Author: 卓刀
估计很多同学看过之前的月报PgSQL · 特性分析· JIT 在数据仓库中的应用价值,对JIT(just in time)和LLVM(Low Level Virtual Machine)有了一定的了解。概括地来说:
PostgreSQL 社区从2016年就开始对JIT 的实现进行了讨论,详见邮件列表。
该邮件中解释了PostgreSQL 需要JIT 技术的原因。因为PostgreSQL 代码中实现的都是通用的逻辑,这就导致在执行过程中可能造成大量不必要的跳转和代码分支执行,继而造成大量不必要的指令执行,造成CPU 的压力。而使用JIT 技术可以将代码扁平化(inline)执行,直接调用对应的函数,而且如果已经知道具体输入,可以直接删除掉很多间接代码的执行。
此外,邮件中也说明了在PostgreSQL 中实现JIT 选择LLVM 的理由,概括起来就是LLVM 成熟度更高,更稳定,license 更友好,支持C 语言。
在PostgreSQL 11 的版本中实现了基于LLVM 的JIT,本文主要是浅析JIT 在PostgreSQL 11 中的使用。
PostgreSQL 11 中实现的JIT,是把对应的JIT 的提供者封装成了一个外部依赖库。这避免了JIT 对主体代码的侵入,用户可以按需开启/关闭JIT 功能,而且还能通过进一步的抽象支持后期扩展不同的JIT 解决方案(目前使用的是LLVM)。不过这样带来的问题就是各个部分使用JIT 技术编译的代码必须和原来的代码位置分开,这样代码易读性可能有所降低。
作为支持JIT 的第一个正式版本,PostgreSQL 11 只实现了一部分功能,下文将简单讲解下各个功能。
在之前的月报PgSQL · 特性分析· JIT 在数据仓库中的应用价值中提出了在数据库实现中LLVM 可优化的点,其中包括:
PostgreSQL 11 中基本上也实现了这几方面的优化,但是略有不同,目前包含JIT accelerated operations,inlining,optimization。
利用LLVM 的特性,PostgreSQL 定制化地实现了两方面的加速操作,包括表达式计算优化(expression evaluation)和元组变形优化(tuple deforming)。
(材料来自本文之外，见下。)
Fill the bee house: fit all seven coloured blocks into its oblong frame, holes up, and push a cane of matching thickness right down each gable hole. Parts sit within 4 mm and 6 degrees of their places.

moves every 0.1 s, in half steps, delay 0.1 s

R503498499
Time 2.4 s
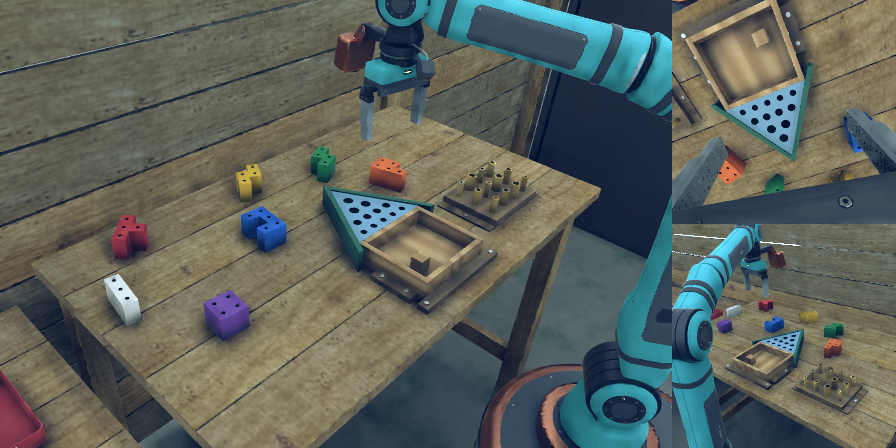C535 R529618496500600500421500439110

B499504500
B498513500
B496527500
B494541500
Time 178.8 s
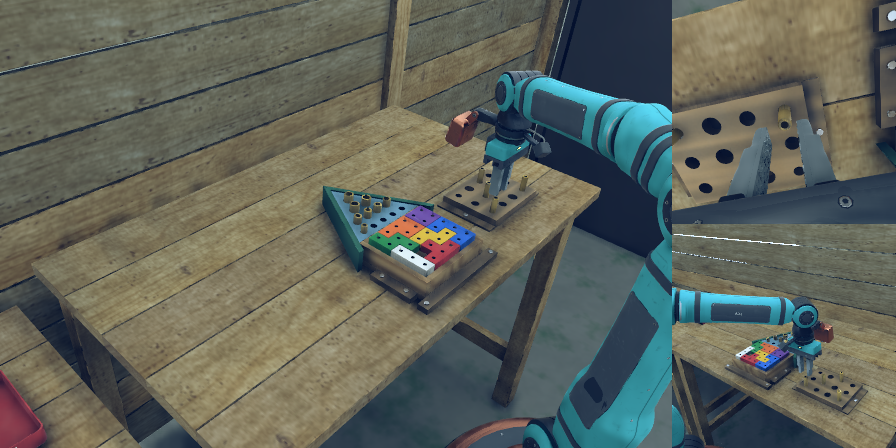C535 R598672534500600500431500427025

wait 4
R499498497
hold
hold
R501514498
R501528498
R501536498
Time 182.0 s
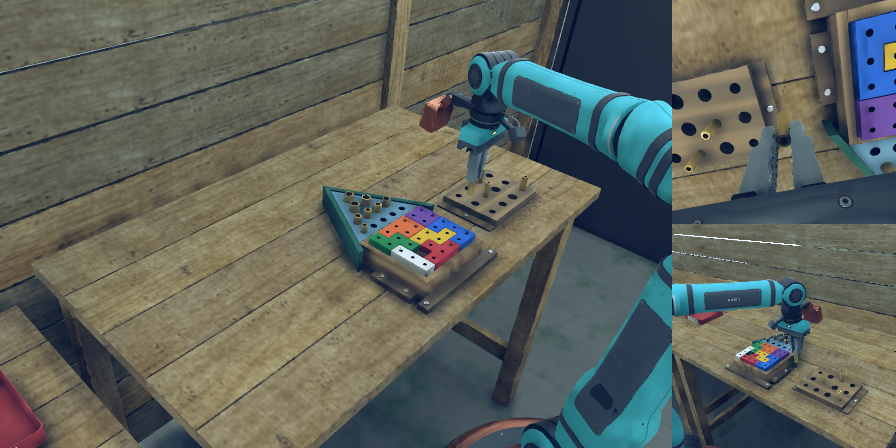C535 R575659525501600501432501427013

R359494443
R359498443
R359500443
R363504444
表达式计算优化可以针对WHERE 条件,agg 运算等实时将表达式的路径编译为具体的代码执行,在此过程中大量的不必要的调用和跳转会被优化掉。
元组变形优化可以将具体元组转化为其在内存中运行的状态,然后根据元组每列的具体类型和元组中列的个数实时编译为具体的代码执行,在此过程中不必要的代码分支会被优化掉。
表达式和元组操作经常会造成分析型场景下的CPU 性能瓶颈,加速这两方面可以提高PostgreSQL 的分析能力。但是除了这两方面,其他的场景也可以进行JIT 的优化,例如元组排序,COPY 解析/输出以及查询中其他部分等等,这些目前没有实现,社区计划将在后续版本中实现。
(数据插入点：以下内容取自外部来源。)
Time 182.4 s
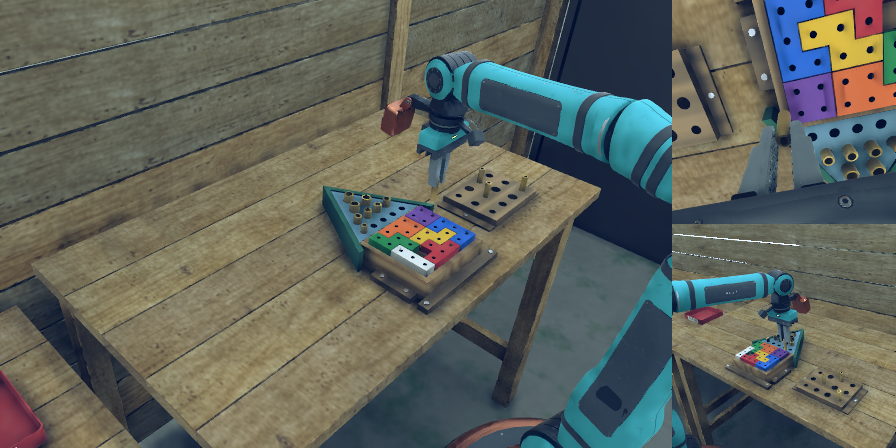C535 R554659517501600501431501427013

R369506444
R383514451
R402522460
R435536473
PostgreSQL 源码中含有大量通用的代码,执行时会经过很多不必要的函数调用和操作。为了提高执行效率,将通用代码重写或维护两份很明显是不可取的。而JIT 技术带来的好处之一就是执行的时候将代码扁平化,去掉不必要的函数调用和操作。以LLVM 为例,Clang 编译器可以生成LLVM IR(中间表示代码)并优化,这在一定意义上就代表了两份代码。在PostgreSQL 中LLVM IR 使用的是bitcode(二进制格式),对应安装在$pkglibdir/bitcode/postgres/ 中,而对应插件的bitcode 会安装在$pkglibdir/bitcode/[extension]/ 中,其中extension 为插件名。
LLVM 中实现了对产生的中间表示代码的优化,这一定程度上也会提升数据库查询的执行速度。但是该过程本身是有相应的代价的,有些优化可能代价比较低,可以很好地提高性能,而有些可能只有在大的查询中才会体现其提高性能的作用。所以,在PostgreSQL 中定制了一些GUC 参数来限制JIT 功能的开启,详见下文。
在使用JIT 的过程中,有以下几个GUC 参数与之相关,分别是:
可以看出,因为目前JIT 功能开启所需要的代价没有很好的办法进行建模,也没有很好的方法来估计,所以导致JIT 功能无法作为代价估计模型中一种可量化的代价。目前实现的策略是按照查询的代价来一刀切是否使用JIT 相应功能,还算是比较简单有效。但是,这并不是特别的优雅。很有可能只有某个部分的查询计划更适合使用JIT 功能。不过要想实现查询的某个部分使用JIT 功能需要一些额外的信息输入和判断,这带来的代价是否足够小也是存疑的。
直到这里,我们基本对PostgreSQL 中的JIT 功能有所了解。接下来,我们会讲如何启用JIT,并且以两个例子看下JIT 的效果。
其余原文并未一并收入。